Friday, February 21, 2020

Kerenhappuch Norman Turner, Revolutionary War Heroine

Most ancestors you find are ordinary people, farmers or laborers.  Some bore arms or even gave their lives for their country.  I am grateful for the sacrifices and hardships borne by those who helped to build a better life for their descendants.  But often there is not much known about people beyond where they lived and died.  Occasionally you find a criminal or a scoundrel, or a prominent townsperson.  But every once in a while, you run across a really interesting and heroic person.  I just discovered that the following woman is my 8th great aunt (via the families Coburn->McCulloch->Moss->Norman). 


A Heroine of '76
Mrs. Kerenhappuch Turner
Mother of Elizabeth
The Wife of Joseph
Morehead of N.C. And
Grandmother of Captain
James and of John Morehead
A Young N.C. Soldier Under
Greene, Rode Horse-back from
Her Maryland Home and At
Guilford Courthouse Nursed
To Health A Badly Wounded Son
Kerenhappuch Norman was born about 1710 in Spotsylvania County, Virginia.  Her magnificent name comes from one of the three daughters of Job (her sisters Kesiah and Jemima certainly got easier names).  Her husband was a tobacco farmer named James Turner and they had 8 children. 

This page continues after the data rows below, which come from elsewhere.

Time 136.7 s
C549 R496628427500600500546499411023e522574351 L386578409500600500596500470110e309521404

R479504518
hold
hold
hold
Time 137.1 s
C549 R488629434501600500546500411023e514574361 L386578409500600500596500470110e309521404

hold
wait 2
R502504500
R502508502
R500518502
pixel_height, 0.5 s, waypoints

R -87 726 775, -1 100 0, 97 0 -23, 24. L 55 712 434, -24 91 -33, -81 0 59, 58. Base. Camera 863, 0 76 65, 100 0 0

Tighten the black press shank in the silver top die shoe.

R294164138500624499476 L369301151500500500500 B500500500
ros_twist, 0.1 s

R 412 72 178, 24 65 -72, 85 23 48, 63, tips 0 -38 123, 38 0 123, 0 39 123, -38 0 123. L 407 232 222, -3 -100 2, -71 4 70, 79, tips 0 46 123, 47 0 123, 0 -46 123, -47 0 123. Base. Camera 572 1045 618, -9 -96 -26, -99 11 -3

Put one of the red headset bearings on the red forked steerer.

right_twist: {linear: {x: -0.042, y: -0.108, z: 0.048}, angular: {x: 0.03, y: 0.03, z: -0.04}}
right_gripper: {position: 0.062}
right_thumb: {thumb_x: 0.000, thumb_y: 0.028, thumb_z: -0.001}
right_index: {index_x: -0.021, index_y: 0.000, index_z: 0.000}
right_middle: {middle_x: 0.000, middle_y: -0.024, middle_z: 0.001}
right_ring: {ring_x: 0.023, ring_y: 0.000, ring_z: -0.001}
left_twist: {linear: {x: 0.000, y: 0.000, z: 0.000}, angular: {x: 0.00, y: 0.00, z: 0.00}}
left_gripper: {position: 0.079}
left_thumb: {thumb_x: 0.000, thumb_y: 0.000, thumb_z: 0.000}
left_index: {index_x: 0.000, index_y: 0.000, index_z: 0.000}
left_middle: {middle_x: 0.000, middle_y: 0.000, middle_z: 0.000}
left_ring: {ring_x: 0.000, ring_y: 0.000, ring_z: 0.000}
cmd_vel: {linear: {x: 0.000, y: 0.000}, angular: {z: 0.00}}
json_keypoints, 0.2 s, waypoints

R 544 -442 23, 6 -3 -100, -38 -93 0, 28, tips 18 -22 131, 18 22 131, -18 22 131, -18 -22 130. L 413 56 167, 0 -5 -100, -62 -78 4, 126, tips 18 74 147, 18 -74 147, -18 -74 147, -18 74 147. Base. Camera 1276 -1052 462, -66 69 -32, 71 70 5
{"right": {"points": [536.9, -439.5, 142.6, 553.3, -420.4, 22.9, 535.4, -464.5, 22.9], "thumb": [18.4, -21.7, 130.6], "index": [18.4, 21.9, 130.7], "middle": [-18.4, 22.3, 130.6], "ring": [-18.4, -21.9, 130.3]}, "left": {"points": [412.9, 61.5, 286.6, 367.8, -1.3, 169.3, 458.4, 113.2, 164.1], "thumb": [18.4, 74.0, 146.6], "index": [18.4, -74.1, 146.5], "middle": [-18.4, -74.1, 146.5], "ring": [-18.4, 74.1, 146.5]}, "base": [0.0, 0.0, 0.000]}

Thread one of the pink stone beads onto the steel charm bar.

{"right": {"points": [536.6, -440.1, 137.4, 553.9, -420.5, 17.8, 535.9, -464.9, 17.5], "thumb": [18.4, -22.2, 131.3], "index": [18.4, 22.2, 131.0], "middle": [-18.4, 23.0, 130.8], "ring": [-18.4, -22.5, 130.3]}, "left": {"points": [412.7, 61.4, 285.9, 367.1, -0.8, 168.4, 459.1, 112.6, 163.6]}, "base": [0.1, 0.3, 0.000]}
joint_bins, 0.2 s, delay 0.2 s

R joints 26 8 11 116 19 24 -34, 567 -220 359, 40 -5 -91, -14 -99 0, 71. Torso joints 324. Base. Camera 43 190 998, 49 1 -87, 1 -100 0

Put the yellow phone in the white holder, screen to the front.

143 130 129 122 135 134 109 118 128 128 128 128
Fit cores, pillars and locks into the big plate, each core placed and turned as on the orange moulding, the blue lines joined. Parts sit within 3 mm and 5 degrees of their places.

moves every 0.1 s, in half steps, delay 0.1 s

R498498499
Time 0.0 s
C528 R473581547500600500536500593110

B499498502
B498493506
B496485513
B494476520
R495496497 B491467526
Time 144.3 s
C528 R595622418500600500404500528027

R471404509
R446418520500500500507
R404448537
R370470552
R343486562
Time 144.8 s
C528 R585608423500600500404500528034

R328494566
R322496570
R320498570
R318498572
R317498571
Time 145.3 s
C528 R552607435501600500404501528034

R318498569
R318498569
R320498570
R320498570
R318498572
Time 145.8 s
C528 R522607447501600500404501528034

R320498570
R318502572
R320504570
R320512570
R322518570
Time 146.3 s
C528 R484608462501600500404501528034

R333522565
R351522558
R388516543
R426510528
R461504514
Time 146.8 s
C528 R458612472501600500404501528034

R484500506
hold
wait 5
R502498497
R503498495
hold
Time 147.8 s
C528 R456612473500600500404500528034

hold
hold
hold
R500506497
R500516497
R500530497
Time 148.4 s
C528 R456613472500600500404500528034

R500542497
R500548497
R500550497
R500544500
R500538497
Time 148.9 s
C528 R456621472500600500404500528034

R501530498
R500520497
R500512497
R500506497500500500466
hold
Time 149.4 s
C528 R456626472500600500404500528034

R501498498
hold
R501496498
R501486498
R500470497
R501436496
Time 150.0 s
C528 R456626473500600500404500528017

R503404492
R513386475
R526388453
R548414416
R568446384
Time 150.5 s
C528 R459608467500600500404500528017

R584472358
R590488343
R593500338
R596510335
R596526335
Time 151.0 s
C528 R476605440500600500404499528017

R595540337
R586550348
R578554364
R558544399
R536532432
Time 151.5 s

In the Revolution, she served as a courier.  As an older woman, she was able to travel freely on horseback without raising supsicion.  Her son was wounded at the battle of Guilford Court House.  Upon hearing about this, she rode on horseback from Maryland to North Carolina to care for him.  She fashioned a dripping tub over his wound to keep his infection clean and cool, and also treated other injured soldiers.  For her deeds, she is remembered with a statue (the first dedicated to a heroine of the Revolution) at the battlefield. 

As impressive as her feats were in her 60's, she must have continued to maintain an active lifestyle. She died after a fall from a horse while hunting with her grandsons in 1804, when she was likely in her 90's.